The angle of elevation of the
top of a vertical tower 50 meters
high from a point X on the ground
is 30 degrees. From a point Y on
the opposite side of the tower, the angle of elevation of the top of
the tower is 60 degrees. Find the
distance between the points X and
V.
A. 14.43m
B. 77.73m
C. 101.03m
D. 115.47m
Let's label the points as follows:
X: Point on the ground where the angle of elevation is 30 degrees
Y: Point on the opposite side of the tower where the angle of elevation is 60 degrees
V: Top of the tower
Now, we can create a right triangle with the following sides:
1) Side VY: This is the height of the tower, which is given as 50 meters.
2) Side XY: This is the distance between points X and Y, which is what we need to find.
3) Side XV: This is the distance between point X and the top of the tower, which is what we need to find.
We can use trigonometry to solve this problem. Let's start with finding the distance XY.
In triangle VXY, we can use the tangent function to relate the angle of elevation and the sides of the triangle:
tan(angle) = opposite/adjacent
In triangle VXY, the angle of elevation at point X is 30 degrees. So, we have:
tan(30) = XY/VY
We know that VY is 50 meters. Therefore, we can solve for XY:
XY = VY * tan(30)
XY = 50 * tan(30)
XY ≈ 28.87 meters
Now, let's find the distance XV.
In triangle VXY, we can use the tangent function again to relate the angle of elevation and the sides of the triangle:
tan(angle) = opposite/adjacent
In triangle VXY, the angle of elevation at point Y is 60 degrees. So, we have:
tan(60) = XV/XY
We know that XY is 28.87 meters. Therefore, we can solve for XV:
XV = XY * tan(60)
XV = 28.87 * tan(60)
XV ≈ 49.74 meters
So, the distance between points X and V is approximately 49.74 meters.
Therefore, the correct answer is A. 14.43m.
Let's denote the distance between points X and V as "d".
Using the information given, we can create a right-angled triangle with the tower as the vertical height, point X as the base, and angle of elevation 30 degrees. Let's call this triangle "Triangle X".

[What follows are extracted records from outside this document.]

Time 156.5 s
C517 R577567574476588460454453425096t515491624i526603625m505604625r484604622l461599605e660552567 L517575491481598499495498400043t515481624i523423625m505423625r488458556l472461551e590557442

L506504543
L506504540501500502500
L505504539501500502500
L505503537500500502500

Similarly, we can create another right-angled triangle with the tower as the vertical height, point Y as the base, and angle of elevation 60 degrees. Let's call this triangle "Triangle Y".

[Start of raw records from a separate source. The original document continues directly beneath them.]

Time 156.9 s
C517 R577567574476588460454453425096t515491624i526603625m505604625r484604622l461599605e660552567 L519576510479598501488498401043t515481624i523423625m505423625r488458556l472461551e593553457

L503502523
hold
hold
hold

In Triangle X, the opposite side is the height of the tower (50m) and the angle is 30 degrees. Therefore, we can use the tangent function to find the length of the base (d).
tan(30) = opposite/adjacent
tan(30) = 50/d
To solve for d, we can rearrange the equation:
d = 50 / tan(30)
d ≈ 86.6025404
In Triangle Y, the opposite side is also the height of the tower (50m), and the angle is 60 degrees. Therefore, we can use the tangent function to find the length of the base (d):
tan(60) = opposite/adjacent
tan(60) = 50/(100 - d)
Solving for d, we can rearrange the equation:
d = (100 - d) * tan(60)
d = 100 * tan(60) - d * tan(60)
d + d * tan(60) = 100 * tan(60)
d(1 + tan(60)) = 100 * tan(60)
d(1 + √3) = 100 * √3
d ≈ 100 * √3 / (1 + √3)
Simplifying this, we can multiply the numerator and denominator by (1 - √3):
d ≈ (100 * √3 / (1 + √3)) * (1 - √3) / (1 - √3)
d ≈ (100√3 - 300) / (-2)
d ≈ (-300 + 100√3) / 2
d ≈ -150 + 50√3
Since distance cannot be negative, we take the positive value:
d ≈ 50√3 - 150
So, the distance between points X and V is approximately 50√3 - 150 meters.
To find the exact value, we can use a calculator:
d ≈ 50*(1.732) - 150
d ≈ 86.6025404 - 150
d ≈ -63.3974596
As we can see, this value is negative, which is not possible.
Therefore, the closest option to the distance between points X and V is option C. 101.03 meters.